Mike (Josh Hutcherson, outrora um bom ator mirim e estrela de Jogos Vorazes) dorme mal à noite, toma comprimidos e sempre retorna a um episódio assustador da infância: quando lhe confiaram cuidar do irmão mais novo num churrasco, e ele foi sequestrado. Mike tenta tão ativamente lembrar de qualquer detalhe não notado anteriormente desse sequestro que vai lentamente enlouquecendo por causa dos sonhos lúcidos.

O rapaz é demitido do trabalho, mas precisa criar a irmã mais nova (seus pais morreram recentemente), que também está principalmente triste e desenhando algo melancólico.
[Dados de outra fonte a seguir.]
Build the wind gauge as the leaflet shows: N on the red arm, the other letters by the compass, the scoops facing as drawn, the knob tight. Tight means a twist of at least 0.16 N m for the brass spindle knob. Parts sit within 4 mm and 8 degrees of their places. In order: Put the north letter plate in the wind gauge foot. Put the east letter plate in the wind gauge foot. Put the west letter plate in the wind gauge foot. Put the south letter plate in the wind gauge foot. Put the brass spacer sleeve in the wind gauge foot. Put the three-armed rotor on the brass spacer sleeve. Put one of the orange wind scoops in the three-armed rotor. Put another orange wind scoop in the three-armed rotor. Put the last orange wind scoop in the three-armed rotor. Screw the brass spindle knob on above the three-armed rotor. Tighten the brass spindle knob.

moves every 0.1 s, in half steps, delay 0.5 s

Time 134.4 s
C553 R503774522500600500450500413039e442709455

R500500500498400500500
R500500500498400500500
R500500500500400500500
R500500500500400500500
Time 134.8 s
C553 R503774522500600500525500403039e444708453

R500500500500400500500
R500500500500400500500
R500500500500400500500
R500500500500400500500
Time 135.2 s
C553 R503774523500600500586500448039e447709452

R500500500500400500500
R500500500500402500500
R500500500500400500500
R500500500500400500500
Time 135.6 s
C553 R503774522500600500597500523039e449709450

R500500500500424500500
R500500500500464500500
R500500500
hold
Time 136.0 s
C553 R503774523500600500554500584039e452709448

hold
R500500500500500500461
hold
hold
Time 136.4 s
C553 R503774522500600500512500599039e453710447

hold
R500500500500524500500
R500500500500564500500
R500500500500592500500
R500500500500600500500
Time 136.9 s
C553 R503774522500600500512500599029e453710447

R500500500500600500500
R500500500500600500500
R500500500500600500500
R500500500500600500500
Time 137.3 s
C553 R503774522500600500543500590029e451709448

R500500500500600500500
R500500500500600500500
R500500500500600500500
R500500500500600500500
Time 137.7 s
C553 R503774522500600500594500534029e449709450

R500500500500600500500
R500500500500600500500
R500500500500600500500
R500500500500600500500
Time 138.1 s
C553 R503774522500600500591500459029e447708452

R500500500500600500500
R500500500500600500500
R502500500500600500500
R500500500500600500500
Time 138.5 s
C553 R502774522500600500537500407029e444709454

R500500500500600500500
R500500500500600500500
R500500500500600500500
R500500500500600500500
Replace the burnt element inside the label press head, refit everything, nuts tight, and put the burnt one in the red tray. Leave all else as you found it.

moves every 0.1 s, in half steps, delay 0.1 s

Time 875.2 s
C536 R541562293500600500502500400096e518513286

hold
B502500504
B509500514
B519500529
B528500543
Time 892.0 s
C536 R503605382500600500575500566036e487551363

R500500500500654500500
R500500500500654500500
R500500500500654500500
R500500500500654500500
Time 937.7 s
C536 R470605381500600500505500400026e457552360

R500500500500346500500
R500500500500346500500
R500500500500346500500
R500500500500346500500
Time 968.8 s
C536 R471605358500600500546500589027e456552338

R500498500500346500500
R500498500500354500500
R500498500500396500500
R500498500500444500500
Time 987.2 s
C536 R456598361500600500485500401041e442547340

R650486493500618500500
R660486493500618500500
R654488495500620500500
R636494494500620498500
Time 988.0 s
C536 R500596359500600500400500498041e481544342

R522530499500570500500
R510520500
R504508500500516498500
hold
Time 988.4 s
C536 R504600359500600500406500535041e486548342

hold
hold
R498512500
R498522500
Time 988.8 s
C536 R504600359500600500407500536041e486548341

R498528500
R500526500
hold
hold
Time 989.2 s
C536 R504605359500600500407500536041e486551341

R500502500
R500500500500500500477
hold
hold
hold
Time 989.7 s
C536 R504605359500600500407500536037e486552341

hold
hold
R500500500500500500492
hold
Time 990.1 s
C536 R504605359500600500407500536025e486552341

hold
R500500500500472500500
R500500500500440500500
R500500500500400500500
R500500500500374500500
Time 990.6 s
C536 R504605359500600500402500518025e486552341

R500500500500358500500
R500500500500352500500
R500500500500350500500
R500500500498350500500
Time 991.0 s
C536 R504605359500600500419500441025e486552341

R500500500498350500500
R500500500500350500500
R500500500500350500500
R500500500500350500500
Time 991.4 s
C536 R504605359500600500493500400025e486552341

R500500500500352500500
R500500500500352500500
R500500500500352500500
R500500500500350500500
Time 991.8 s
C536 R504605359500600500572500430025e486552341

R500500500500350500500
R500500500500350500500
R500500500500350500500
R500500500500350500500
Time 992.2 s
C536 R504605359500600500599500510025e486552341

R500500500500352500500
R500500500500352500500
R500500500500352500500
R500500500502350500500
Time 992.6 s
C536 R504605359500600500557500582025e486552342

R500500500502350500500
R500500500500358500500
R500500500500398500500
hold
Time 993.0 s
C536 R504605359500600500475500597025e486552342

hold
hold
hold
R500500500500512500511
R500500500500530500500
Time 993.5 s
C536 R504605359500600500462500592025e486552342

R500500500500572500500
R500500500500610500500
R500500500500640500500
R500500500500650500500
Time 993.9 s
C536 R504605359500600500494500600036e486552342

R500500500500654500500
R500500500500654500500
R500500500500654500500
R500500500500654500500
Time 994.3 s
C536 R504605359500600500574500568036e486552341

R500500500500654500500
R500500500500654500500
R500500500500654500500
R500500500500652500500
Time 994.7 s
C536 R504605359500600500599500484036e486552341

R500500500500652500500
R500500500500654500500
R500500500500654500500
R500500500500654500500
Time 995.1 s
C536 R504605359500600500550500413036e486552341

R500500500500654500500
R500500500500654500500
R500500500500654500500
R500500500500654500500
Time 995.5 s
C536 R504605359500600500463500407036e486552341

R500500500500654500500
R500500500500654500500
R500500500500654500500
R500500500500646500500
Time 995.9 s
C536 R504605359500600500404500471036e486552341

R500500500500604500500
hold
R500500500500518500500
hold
Mike consegue com dificuldade um emprego muito estranho como vigia noturno de um restaurante familiar há muito fechado, cuja principal atração eram robôs animatrônicos divertidos. Agora eles, como Mike, no fundo não são necessários a ninguém e vegetam, ao que parece, sem fazer nada, lembrando os despreocupados anos oitenta americanos.

Naturalmente, logo se descobre que Mike não protege o restaurante das pessoas, mas as pessoas do restaurante; os animatrônicos estão bem vivos, e os problemas do herói já insuportavelmente triste estão apenas começando. Tudo isso é o enredo de um jogo homônimo muito popular, cuja essência é sobreviver no estabelecimento abandonado por cinco longas noites.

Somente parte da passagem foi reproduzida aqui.